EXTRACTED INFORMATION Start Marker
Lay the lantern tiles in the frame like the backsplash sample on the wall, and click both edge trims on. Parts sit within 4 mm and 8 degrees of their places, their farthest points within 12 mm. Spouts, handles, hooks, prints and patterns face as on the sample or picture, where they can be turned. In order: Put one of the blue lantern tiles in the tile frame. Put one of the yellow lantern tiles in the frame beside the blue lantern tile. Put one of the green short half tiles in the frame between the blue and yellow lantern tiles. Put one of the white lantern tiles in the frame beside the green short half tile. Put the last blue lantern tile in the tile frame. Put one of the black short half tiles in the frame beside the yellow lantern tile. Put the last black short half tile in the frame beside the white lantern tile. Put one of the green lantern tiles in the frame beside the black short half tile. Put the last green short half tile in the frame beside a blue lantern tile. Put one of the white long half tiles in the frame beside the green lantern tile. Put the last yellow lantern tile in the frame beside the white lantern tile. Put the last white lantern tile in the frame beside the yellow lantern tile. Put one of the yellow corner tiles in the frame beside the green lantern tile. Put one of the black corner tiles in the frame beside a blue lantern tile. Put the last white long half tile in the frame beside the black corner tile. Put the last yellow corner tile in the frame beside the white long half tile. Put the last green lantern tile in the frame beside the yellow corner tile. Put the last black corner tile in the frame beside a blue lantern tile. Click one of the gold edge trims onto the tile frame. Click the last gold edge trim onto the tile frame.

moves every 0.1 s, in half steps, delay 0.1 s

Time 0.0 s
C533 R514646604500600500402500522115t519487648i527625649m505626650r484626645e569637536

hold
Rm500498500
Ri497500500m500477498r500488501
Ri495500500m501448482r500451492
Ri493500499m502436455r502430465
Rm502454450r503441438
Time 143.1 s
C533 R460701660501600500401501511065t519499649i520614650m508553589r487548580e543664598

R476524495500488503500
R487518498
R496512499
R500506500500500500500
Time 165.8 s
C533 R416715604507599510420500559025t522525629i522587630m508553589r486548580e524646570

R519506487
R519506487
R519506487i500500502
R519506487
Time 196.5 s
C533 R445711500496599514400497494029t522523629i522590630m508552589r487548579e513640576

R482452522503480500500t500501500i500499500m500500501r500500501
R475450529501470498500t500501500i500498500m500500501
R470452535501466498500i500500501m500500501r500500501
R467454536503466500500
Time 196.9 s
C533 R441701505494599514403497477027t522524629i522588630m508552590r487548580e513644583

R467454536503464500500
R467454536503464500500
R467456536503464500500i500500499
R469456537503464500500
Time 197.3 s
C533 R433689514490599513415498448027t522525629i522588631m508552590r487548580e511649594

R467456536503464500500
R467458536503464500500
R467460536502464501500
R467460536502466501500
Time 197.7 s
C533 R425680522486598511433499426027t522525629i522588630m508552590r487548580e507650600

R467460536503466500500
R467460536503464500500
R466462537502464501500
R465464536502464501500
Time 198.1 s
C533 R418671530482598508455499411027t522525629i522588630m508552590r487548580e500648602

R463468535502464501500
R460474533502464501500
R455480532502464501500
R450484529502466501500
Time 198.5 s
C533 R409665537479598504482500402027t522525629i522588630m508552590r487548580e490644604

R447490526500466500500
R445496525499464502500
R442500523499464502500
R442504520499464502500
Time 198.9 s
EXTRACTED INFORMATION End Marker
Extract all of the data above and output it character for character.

Lay the lantern tiles in the frame like the backsplash sample on the wall, and click both edge trims on. Parts sit within 4 mm and 8 degrees of their places, their farthest points within 12 mm. Spouts, handles, hooks, prints and patterns face as on the sample or picture, where they can be turned. In order: Put one of the blue lantern tiles in the tile frame. Put one of the yellow lantern tiles in the frame beside the blue lantern tile. Put one of the green short half tiles in the frame between the blue and yellow lantern tiles. Put one of the white lantern tiles in the frame beside the green short half tile. Put the last blue lantern tile in the tile frame. Put one of the black short half tiles in the frame beside the yellow lantern tile. Put the last black short half tile in the frame beside the white lantern tile. Put one of the green lantern tiles in the frame beside the black short half tile. Put the last green short half tile in the frame beside a blue lantern tile. Put one of the white long half tiles in the frame beside the green lantern tile. Put the last yellow lantern tile in the frame beside the white lantern tile. Put the last white lantern tile in the frame beside the yellow lantern tile. Put one of the yellow corner tiles in the frame beside the green lantern tile. Put one of the black corner tiles in the frame beside a blue lantern tile. Put the last white long half tile in the frame beside the black corner tile. Put the last yellow corner tile in the frame beside the white long half tile. Put the last green lantern tile in the frame beside the yellow corner tile. Put the last black corner tile in the frame beside a blue lantern tile. Click one of the gold edge trims onto the tile frame. Click the last gold edge trim onto the tile frame.

moves every 0.1 s, in half steps, delay 0.1 s

Time 0.0 s
C533 R514646604500600500402500522115t519487648i527625649m505626650r484626645e569637536

hold
Rm500498500
Ri497500500m500477498r500488501
Ri495500500m501448482r500451492
Ri493500499m502436455r502430465
Rm502454450r503441438
Time 143.1 s
C533 R460701660501600500401501511065t519499649i520614650m508553589r487548580e543664598

R476524495500488503500
R487518498
R496512499
R500506500500500500500
Time 165.8 s
C533 R416715604507599510420500559025t522525629i522587630m508553589r486548580e524646570

R519506487
R519506487
R519506487i500500502
R519506487
Time 196.5 s
C533 R445711500496599514400497494029t522523629i522590630m508552589r487548579e513640576

R482452522503480500500t500501500i500499500m500500501r500500501
R475450529501470498500t500501500i500498500m500500501
R470452535501466498500i500500501m500500501r500500501
R467454536503466500500
Time 196.9 s
C533 R441701505494599514403497477027t522524629i522588630m508552590r487548580e513644583

R467454536503464500500
R467454536503464500500
R467456536503464500500i500500499
R469456537503464500500
Time 197.3 s
C533 R433689514490599513415498448027t522525629i522588631m508552590r487548580e511649594

R467456536503464500500
R467458536503464500500
R467460536502464501500
R467460536502466501500
Time 197.7 s
C533 R425680522486598511433499426027t522525629i522588630m508552590r487548580e507650600

R467460536503466500500
R467460536503464500500
R466462537502464501500
R465464536502464501500
Time 198.1 s
C533 R418671530482598508455499411027t522525629i522588630m508552590r487548580e500648602

R463468535502464501500
R460474533502464501500
R455480532502464501500
R450484529502466501500
Time 198.5 s
C533 R409665537479598504482500402027t522525629i522588630m508552590r487548580e490644604

R447490526500466500500
R445496525499464502500
R442500523499464502500
R442504520499464502500
Time 198.9 s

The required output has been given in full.